私たちはある目的の為、濃霧の町『ミスカルタウン』にやってきた。
町に入ろうとした時の事だ。足を踏み入れた主が転移魔法に引っかかり、町の中のどこかへ転送されてしまった。
元々町の中に入る予定だったので入る事自体は構わない。問題は何故こんな罠を張ったのか、町のどこへ飛ばされたのかだ。
主は強い人間だ。ただでやられるとは思えないが、命に関わるような場所に飛ばされたとしたら早々に助けに行くべきだ。
それなのに私の目の前では厄介な人間4人が立ってこちらを見ている。
悪魔討伐専門組織『エクソシスト』、我々悪魔の天敵の一つだ。
町の中の悪魔に気取られぬよう、悪魔の力を抑えていて正解だった。
堂々と羽でも出していれば、こちらが魔法陣を解析している内に奇襲してきた事だろう。
エクソシストたちは不審そうにこちらを見ている。両者の間に緊張感は漂っているが、いきなり飛びかかってくる様子はない。
「失礼、ちょっといいかな?」
その中の一番背の高い人間が話しかけてくる。
私が『はい』と返事をすると、その人間がこちらへ歩み寄ってきた。人間は私から2mほど離れたところに立ち止まり、話を続けた。
「そう固くならないでくれ、私の名前はプルームと言う。『フォレストレイク』と言う場所から、ある調査の為ここに来た。少し質問したいだけさ。
君たちはどうしてここへ? ここが悪魔が多く、エクソシストもまず来ない辺境の町だ。危険な場所だと知らなかったのか?」
「ディアと申します。危険は承知の上で来ました。詳しい目的は、先程転移魔法で飛ばされた者がよく知っています」
「ということは、先程の青年も君の連れかい?」
「はい。正確には私が彼の連れ。私は言わば、お手伝いです」
腹の探り合いはしばらく続いた。
適当に言い訳を並べて、全て嘘の言葉で話していたらバレたとき厄介だ。慎重に言葉を選んで答えていく。私たちが話している間も残りの3人は遠くからこちらを見ている。逃げる隙もない。
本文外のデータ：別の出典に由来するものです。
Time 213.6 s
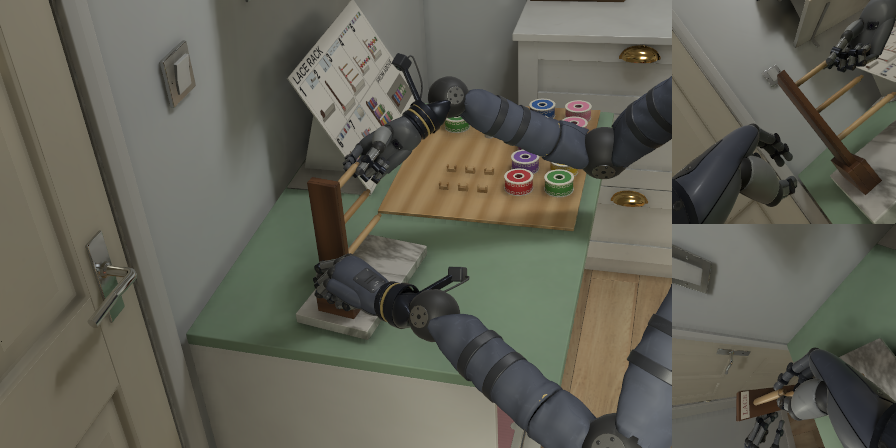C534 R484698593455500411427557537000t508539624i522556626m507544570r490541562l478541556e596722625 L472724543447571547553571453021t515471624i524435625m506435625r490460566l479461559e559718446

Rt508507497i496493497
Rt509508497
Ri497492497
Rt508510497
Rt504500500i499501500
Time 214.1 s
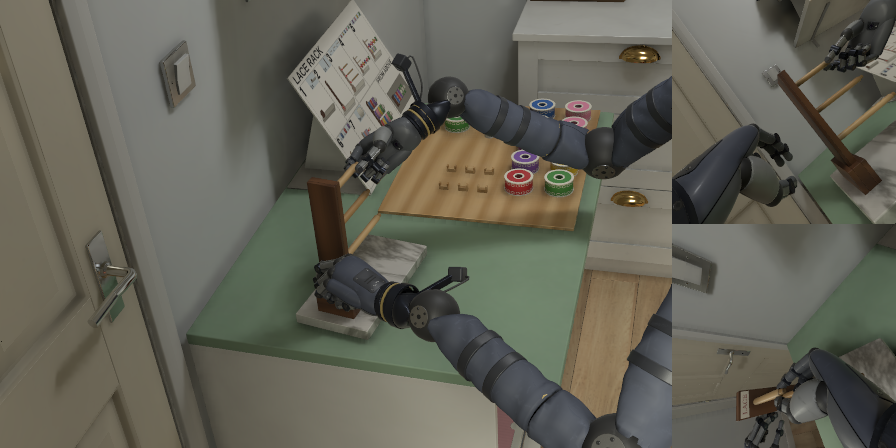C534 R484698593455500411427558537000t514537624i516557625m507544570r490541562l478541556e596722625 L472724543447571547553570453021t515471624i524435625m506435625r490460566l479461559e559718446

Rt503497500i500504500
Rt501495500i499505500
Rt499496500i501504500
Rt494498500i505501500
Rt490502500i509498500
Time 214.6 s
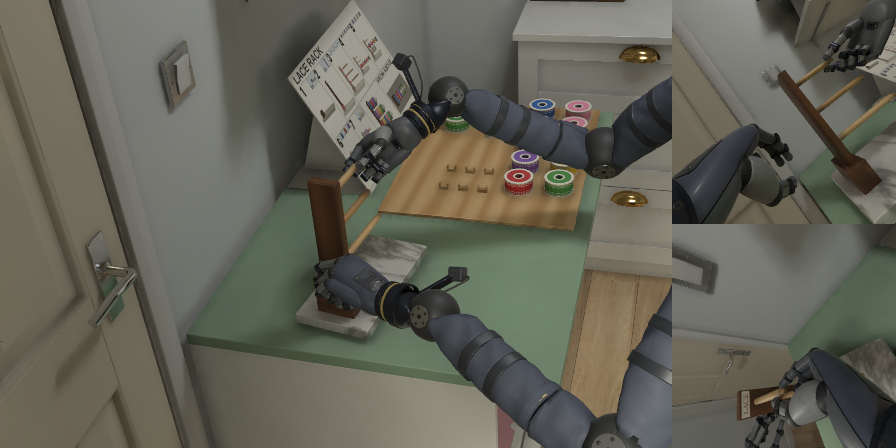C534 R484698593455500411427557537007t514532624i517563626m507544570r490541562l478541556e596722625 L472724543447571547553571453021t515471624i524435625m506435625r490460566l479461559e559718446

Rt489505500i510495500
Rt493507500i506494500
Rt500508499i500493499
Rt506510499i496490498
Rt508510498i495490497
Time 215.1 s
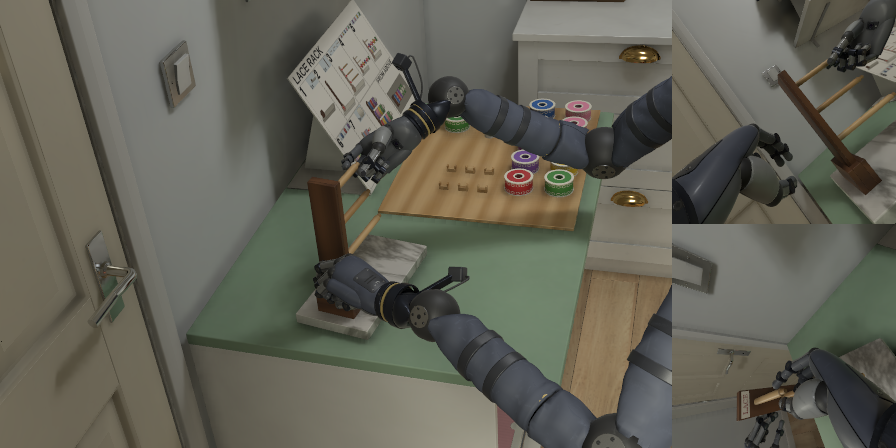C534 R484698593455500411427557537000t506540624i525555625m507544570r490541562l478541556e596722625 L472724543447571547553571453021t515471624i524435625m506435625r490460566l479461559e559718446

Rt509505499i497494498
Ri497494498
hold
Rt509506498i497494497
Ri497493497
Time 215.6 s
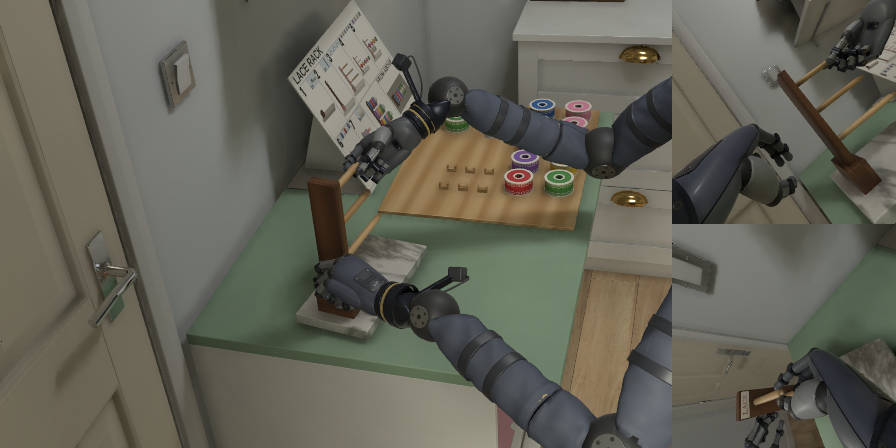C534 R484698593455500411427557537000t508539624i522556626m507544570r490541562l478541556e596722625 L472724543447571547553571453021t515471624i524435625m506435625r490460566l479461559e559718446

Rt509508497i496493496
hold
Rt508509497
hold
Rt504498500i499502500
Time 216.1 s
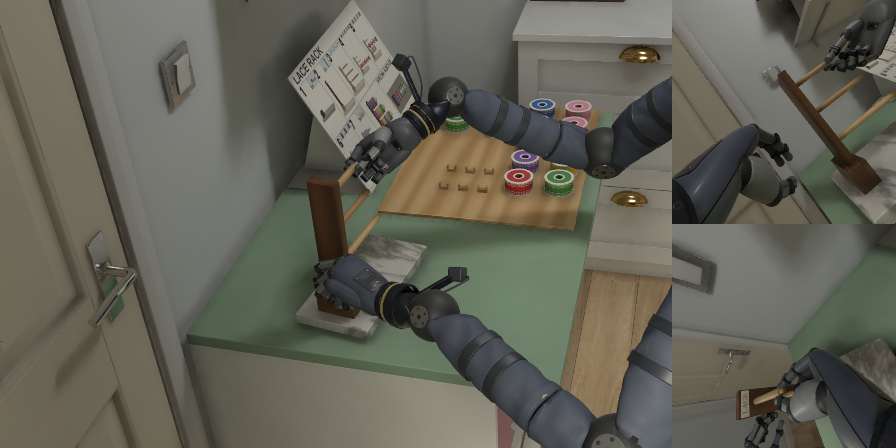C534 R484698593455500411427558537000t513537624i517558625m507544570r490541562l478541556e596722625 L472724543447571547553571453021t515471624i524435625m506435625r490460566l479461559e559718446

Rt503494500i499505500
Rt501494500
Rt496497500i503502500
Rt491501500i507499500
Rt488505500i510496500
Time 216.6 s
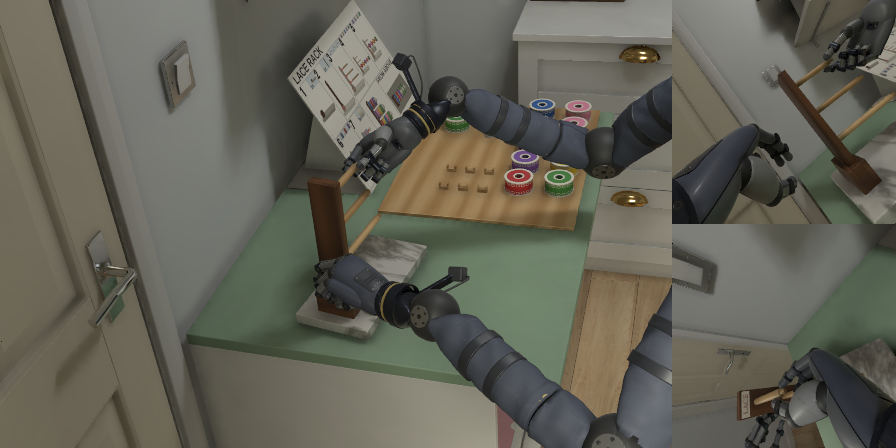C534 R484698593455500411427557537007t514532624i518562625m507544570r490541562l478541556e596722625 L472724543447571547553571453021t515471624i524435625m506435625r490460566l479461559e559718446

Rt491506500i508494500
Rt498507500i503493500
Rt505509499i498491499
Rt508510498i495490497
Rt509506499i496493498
「話をまとめさせていただきますと、貴方たちは旅をしており、遠い町から危険を承知で探し物をする為にここに来た。探し物の詳細は同行者の青年が知っている。この時期来たのは偶然でオズマとは一切関わりがない、と」
「はい。むしろ私たちはそのオズマを知りません。オズマとはなんでしょうか?」
エクソシストの面々が顔を合わせて答えるかどうか考えあぐねているようだ。
しばらくすると誰かが『教えても良いと思う』と呟いた。周りが少しざわつくが、目の前にいるプルームと名乗った男も納得したようだ。
「そうですね。外から人は来ないと思い込んでいた我々の落ち度です。我々が巻き込んでしまった以上、貴方たちも無関係ではないですし、我が故郷ではオズマのことは特別珍しい情報ではない。その代わり連れの方と合流できたら早々に『ミスカルタウン』から離れてください」
「強引な方なのでうまくいくか分かりませんが、必ず話し合ってみます」
「有難うございます。ではオズマについてですが…オズマは我々のチームが討伐対象にしている強大な力を持つ悪魔です。その年齢は1000を超えると言います」
年齢を聞いて思わずビクッと肩を震わせる。
寿命のない私が言うのもなんだが、1000年生きられる悪魔は本当に稀で、魔界の奥深くに住んでいる王族クラスの悪魔だろう。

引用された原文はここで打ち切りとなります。